Gerakan Salafi adalah gerakan yang cinta damai bahkan cenderung menjauh dari pertikaian politik, serta fokus pada gerakan mengajak seluruh umat Islam kembali kepada dasar hukum Islam yang murni, yaitu Al-Quran dan As-Sunnah. Sementara Wahabi adalah nisbah atau penyebutan yang dipopulerkan oleh para pembenci dakwah Salafi untuk memberikan kesan negatif terhadap dakwah Salafi tersebut. Namun, penggelaran istilah Wahabi-pun sebenarnya tidaklah tepat.
Salafi Wahabi sering dikaitkan dengan aliran pemikiran ulama besar Arab Saudi, Syaikh Muhammad Bin Abdul Wahhab At-Tamimi Rahimahullahu yang mendakwahkan kemurnian ajaran Islam dari berbagai hal yang berbau syirik, bid’ah (ajaran-ajaran yang tidak diajarkan oleh Rasulullah), khurafat, takhayul yang disampaikan secara ilmiyah dan sarat keilmuan.

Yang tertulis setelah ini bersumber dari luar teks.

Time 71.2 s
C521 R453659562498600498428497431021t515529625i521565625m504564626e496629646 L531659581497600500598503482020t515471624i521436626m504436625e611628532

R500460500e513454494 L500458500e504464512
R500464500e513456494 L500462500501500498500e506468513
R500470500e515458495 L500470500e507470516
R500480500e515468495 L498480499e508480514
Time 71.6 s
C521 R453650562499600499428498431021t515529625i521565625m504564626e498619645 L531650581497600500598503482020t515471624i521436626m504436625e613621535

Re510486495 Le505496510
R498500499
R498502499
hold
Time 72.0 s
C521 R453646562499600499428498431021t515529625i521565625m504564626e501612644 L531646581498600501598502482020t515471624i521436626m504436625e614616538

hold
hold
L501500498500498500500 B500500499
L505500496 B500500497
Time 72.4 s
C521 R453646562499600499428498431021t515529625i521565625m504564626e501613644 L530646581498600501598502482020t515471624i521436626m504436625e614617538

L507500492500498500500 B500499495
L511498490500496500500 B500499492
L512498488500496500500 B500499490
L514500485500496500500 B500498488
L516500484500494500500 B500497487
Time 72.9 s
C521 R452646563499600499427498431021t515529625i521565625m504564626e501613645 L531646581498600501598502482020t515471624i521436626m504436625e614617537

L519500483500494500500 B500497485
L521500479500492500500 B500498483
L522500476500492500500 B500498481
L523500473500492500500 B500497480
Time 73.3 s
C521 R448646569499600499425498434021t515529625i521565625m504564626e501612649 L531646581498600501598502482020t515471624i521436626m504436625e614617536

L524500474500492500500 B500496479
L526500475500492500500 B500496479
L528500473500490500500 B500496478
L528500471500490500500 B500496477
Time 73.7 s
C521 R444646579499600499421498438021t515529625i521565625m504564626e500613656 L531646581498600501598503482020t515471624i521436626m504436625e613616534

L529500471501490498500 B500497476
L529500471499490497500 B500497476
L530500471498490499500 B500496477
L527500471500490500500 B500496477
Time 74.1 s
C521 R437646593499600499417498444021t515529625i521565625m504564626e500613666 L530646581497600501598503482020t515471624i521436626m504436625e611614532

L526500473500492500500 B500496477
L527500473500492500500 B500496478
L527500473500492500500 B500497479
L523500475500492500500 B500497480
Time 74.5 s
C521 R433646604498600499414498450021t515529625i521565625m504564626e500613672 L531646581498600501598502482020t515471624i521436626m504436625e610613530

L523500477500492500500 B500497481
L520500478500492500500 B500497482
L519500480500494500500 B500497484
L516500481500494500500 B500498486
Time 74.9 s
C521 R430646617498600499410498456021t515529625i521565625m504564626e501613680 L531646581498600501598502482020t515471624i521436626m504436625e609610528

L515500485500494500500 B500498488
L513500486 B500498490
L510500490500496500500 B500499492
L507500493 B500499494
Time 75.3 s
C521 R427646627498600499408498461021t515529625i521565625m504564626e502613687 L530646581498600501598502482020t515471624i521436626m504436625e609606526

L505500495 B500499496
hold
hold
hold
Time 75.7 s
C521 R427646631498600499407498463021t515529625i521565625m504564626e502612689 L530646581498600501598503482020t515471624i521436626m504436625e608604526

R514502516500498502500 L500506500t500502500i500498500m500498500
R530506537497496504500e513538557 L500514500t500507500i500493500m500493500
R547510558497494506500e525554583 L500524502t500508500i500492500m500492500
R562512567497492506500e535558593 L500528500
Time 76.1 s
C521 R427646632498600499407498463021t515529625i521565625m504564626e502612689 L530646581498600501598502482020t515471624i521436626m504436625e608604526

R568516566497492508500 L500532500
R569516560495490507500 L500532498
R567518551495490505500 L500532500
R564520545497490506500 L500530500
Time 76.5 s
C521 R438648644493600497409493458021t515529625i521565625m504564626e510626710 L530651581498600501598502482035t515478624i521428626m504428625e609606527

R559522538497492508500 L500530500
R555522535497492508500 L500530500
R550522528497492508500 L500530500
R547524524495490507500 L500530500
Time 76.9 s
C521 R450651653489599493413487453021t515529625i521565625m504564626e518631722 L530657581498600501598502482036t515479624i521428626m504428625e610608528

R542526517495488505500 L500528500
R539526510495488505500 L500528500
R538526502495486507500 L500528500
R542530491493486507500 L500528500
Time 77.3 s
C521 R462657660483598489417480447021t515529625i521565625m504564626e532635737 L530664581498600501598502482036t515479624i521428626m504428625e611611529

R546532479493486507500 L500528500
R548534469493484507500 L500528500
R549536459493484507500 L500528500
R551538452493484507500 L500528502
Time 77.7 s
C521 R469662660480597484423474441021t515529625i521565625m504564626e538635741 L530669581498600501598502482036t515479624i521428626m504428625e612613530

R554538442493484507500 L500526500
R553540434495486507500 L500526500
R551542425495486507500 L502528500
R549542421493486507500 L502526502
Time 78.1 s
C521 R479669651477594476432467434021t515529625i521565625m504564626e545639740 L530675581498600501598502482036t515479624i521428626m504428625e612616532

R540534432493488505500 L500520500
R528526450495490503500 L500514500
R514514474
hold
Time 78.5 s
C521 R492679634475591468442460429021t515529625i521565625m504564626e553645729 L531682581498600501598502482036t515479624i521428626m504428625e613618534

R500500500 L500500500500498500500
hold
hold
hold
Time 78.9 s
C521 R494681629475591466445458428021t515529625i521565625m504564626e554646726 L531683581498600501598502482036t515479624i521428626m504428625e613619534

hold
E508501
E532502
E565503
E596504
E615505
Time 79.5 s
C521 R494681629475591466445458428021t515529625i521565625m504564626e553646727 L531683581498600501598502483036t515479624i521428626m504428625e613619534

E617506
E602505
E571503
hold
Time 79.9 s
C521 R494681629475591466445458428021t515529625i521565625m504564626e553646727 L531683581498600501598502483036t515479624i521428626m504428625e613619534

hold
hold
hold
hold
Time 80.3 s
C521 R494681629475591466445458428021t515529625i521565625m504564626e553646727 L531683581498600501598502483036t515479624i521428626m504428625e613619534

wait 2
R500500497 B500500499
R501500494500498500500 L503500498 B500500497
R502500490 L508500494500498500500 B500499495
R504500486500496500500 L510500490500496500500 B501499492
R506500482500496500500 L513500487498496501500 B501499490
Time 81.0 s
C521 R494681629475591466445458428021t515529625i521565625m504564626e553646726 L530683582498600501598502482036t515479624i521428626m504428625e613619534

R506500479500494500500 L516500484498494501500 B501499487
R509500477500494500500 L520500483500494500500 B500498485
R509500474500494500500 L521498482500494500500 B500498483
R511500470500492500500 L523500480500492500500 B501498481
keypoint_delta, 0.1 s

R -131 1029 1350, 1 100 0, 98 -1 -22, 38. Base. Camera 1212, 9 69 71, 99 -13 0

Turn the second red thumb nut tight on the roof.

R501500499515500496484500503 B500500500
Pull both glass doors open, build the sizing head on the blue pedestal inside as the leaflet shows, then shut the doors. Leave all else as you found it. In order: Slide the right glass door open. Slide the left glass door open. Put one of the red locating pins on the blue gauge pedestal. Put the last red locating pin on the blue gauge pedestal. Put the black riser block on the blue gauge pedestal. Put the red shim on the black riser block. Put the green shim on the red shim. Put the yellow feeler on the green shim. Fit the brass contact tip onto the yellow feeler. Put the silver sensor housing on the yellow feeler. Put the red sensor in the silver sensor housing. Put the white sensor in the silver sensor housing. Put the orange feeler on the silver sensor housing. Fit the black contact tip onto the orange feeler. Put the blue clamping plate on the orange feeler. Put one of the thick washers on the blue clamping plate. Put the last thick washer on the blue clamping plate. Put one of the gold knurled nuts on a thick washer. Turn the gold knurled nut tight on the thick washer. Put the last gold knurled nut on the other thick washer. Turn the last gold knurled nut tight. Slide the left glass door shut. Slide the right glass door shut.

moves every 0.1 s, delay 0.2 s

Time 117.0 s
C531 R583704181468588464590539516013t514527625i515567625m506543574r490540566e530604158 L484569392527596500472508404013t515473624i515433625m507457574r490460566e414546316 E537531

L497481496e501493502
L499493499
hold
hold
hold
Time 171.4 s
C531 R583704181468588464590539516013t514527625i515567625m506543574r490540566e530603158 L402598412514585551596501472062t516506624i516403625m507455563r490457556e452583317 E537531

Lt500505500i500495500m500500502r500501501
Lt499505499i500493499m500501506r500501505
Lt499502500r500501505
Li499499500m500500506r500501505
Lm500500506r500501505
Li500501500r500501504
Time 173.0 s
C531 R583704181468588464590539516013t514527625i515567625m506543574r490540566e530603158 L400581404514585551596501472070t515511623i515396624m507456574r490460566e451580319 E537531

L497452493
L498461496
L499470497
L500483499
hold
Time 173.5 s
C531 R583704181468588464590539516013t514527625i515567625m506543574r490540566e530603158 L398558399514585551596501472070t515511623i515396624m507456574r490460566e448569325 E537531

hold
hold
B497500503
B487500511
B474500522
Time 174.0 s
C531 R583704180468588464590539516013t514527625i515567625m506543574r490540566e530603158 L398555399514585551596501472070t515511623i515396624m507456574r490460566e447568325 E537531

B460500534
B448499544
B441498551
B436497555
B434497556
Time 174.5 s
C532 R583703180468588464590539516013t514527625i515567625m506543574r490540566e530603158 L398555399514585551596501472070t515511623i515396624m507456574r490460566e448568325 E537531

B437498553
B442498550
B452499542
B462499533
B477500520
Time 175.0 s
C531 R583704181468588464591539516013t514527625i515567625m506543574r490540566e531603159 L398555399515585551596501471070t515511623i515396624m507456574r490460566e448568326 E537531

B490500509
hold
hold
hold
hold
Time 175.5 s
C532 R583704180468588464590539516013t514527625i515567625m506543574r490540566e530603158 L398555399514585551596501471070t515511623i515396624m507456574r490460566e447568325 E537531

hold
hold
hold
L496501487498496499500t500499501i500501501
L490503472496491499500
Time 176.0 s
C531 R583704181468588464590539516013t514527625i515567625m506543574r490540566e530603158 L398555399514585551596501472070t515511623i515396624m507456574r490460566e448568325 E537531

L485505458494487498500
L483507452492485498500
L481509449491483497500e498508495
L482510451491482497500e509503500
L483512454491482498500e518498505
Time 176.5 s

Belakangan Salafi Wahabi semakin banyak diterima masyarakat Indonesia, khususnya anak muda dengan tren hijrahnya. Karena Salafi bagi mereka mengajarkan Islam secara hitam-putih, bukan ambigu dan tidak berputar-putar. Jumlah pengikut dan pencinta dakwah Salafi Wahabi-pun terus berkembang seiring perjalanan waktu. Sehingga sering ditemukan, jika ada yang sudah berhijrah, berpenampilan cingkrang, jenggotan, atau cadaran, ketika ditanyakan: “Kamu ngaji dimana? dengan Ustadz siapa?, banyak yang menjawab bersama Ustadz-ustadz Salafi.